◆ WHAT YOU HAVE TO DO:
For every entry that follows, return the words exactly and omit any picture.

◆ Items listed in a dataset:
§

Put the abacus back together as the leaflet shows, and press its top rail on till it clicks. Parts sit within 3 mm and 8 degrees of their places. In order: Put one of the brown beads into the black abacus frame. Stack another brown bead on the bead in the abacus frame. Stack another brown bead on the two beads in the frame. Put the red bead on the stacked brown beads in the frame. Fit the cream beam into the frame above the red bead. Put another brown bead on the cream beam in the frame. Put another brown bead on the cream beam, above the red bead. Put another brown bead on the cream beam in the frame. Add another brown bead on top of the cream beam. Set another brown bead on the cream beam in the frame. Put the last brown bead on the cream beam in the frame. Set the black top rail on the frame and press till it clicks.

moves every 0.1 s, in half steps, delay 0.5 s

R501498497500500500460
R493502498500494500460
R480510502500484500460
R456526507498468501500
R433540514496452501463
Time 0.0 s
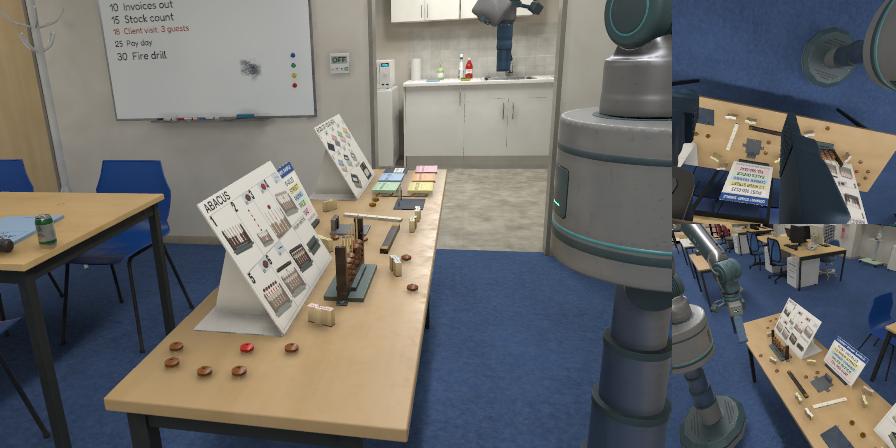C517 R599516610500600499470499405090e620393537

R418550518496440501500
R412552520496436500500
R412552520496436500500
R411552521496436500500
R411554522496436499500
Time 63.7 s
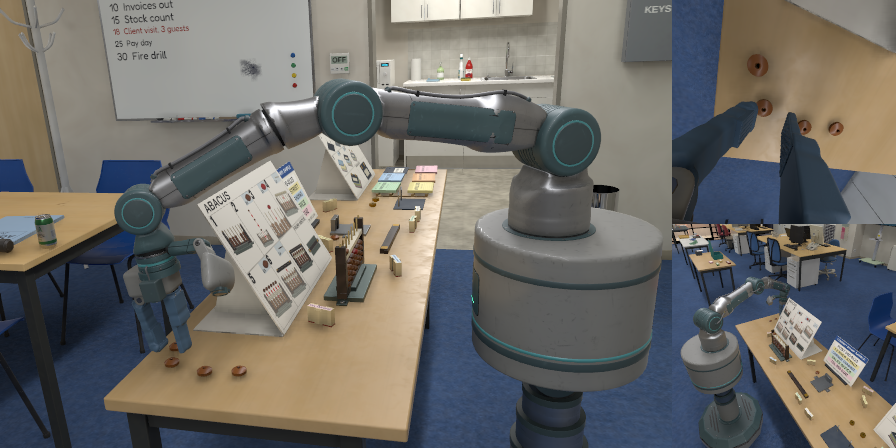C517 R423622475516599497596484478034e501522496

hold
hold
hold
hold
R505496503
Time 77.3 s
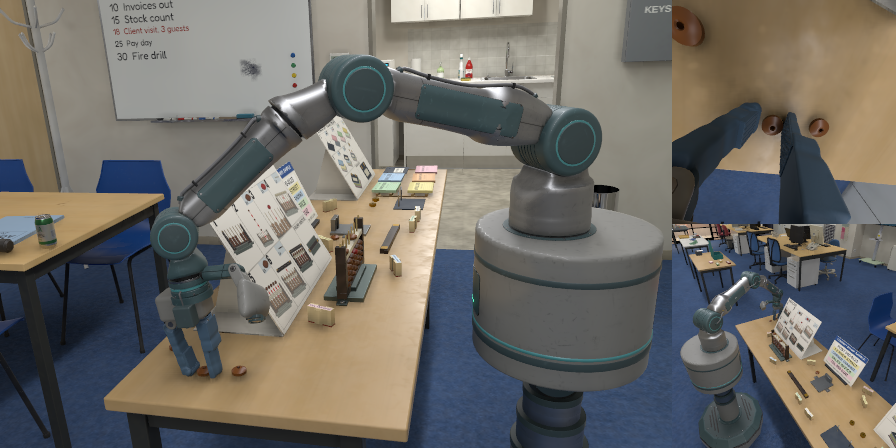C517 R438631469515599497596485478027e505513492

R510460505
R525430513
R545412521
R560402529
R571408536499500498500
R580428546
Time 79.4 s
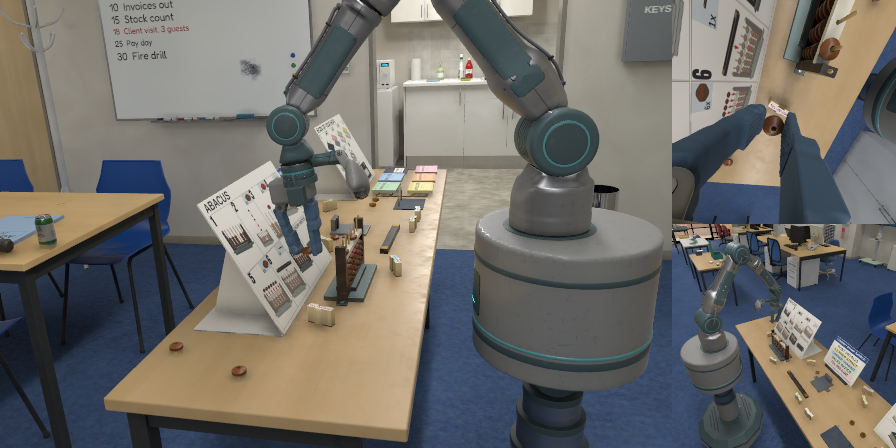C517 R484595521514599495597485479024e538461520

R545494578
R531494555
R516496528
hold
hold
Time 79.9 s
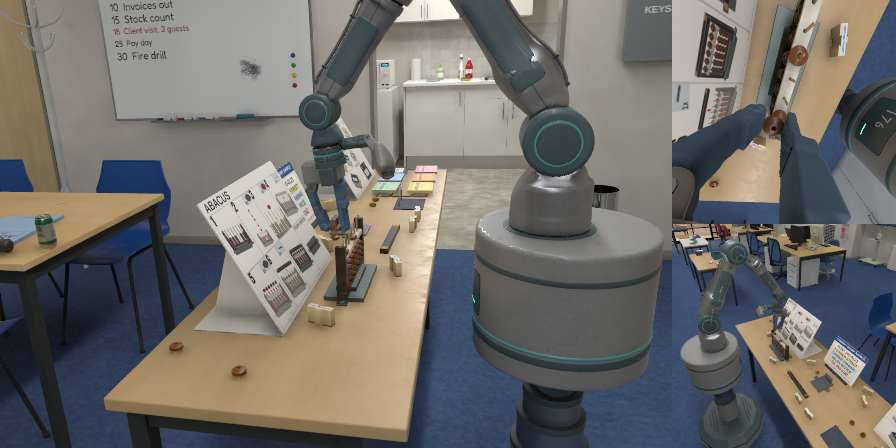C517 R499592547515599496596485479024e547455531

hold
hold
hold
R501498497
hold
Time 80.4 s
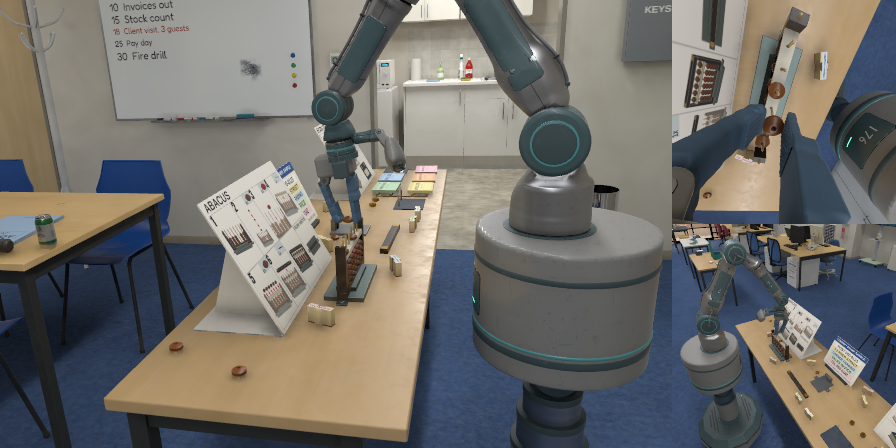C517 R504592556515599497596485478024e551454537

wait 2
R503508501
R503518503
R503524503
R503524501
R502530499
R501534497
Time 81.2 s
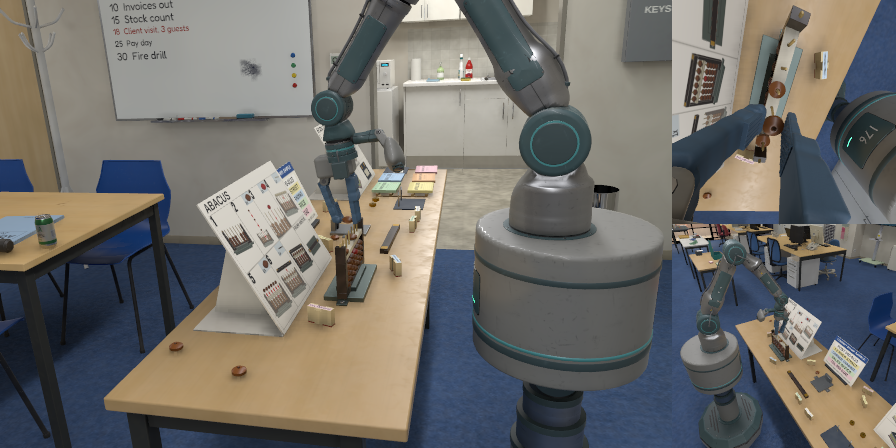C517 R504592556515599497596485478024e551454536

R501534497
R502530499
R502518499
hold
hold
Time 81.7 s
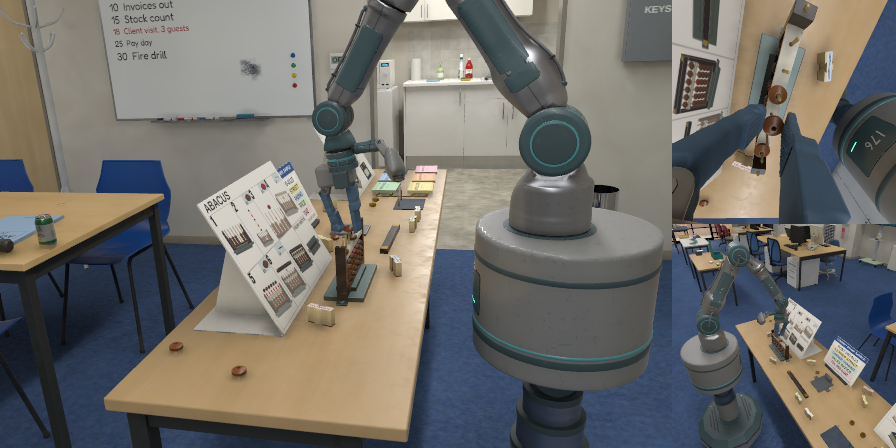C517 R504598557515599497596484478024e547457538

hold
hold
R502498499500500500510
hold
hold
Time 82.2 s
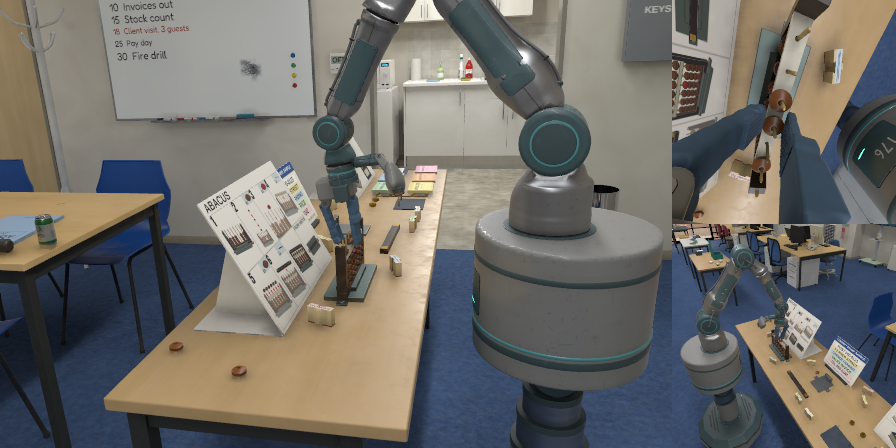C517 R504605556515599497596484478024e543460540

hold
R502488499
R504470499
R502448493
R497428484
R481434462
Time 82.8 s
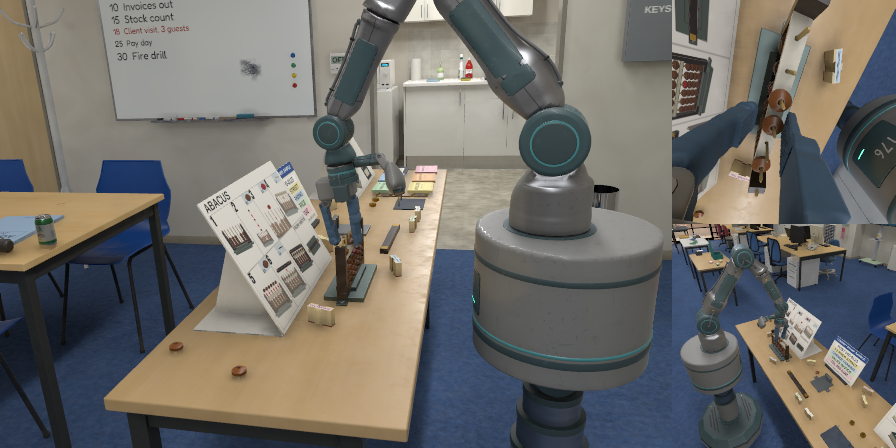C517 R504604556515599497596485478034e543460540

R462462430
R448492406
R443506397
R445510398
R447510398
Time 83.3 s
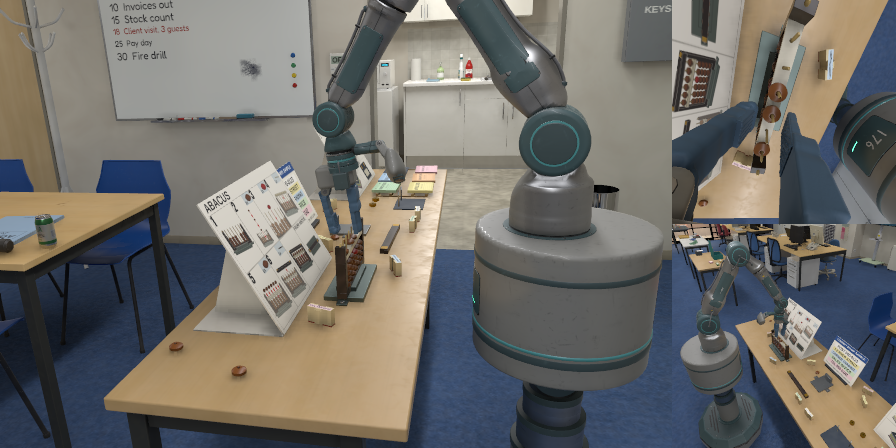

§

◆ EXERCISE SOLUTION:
Put the abacus back together as the leaflet shows, and press its top rail on till it clicks. Parts sit within 3 mm and 8 degrees of their places. In order: Put one of the brown beads into the black abacus frame. Stack another brown bead on the bead in the abacus frame. Stack another brown bead on the two beads in the frame. Put the red bead on the stacked brown beads in the frame. Fit the cream beam into the frame above the red bead. Put another brown bead on the cream beam in the frame. Put another brown bead on the cream beam, above the red bead. Put another brown bead on the cream beam in the frame. Add another brown bead on top of the cream beam. Set another brown bead on the cream beam in the frame. Put the last brown bead on the cream beam in the frame. Set the black top rail on the frame and press till it clicks.

moves every 0.1 s, in half steps, delay 0.5 s

R501498497500500500460
R493502498500494500460
R480510502500484500460
R456526507498468501500
R433540514496452501463
Time 0.0 s
C517 R599516610500600499470499405090e620393537

R418550518496440501500
R412552520496436500500
R412552520496436500500
R411552521496436500500
R411554522496436499500
Time 63.7 s
C517 R423622475516599497596484478034e501522496

hold
hold
hold
hold
R505496503
Time 77.3 s
C517 R438631469515599497596485478027e505513492

R510460505
R525430513
R545412521
R560402529
R571408536499500498500
R580428546
Time 79.4 s
C517 R484595521514599495597485479024e538461520

R545494578
R531494555
R516496528
hold
hold
Time 79.9 s
C517 R499592547515599496596485479024e547455531

hold
hold
hold
R501498497
hold
Time 80.4 s
C517 R504592556515599497596485478024e551454537

wait 2
R503508501
R503518503
R503524503
R503524501
R502530499
R501534497
Time 81.2 s
C517 R504592556515599497596485478024e551454536

R501534497
R502530499
R502518499
hold
hold
Time 81.7 s
C517 R504598557515599497596484478024e547457538

hold
hold
R502498499500500500510
hold
hold
Time 82.2 s
C517 R504605556515599497596484478024e543460540

hold
R502488499
R504470499
R502448493
R497428484
R481434462
Time 82.8 s
C517 R504604556515599497596485478034e543460540

R462462430
R448492406
R443506397
R445510398
R447510398
Time 83.3 s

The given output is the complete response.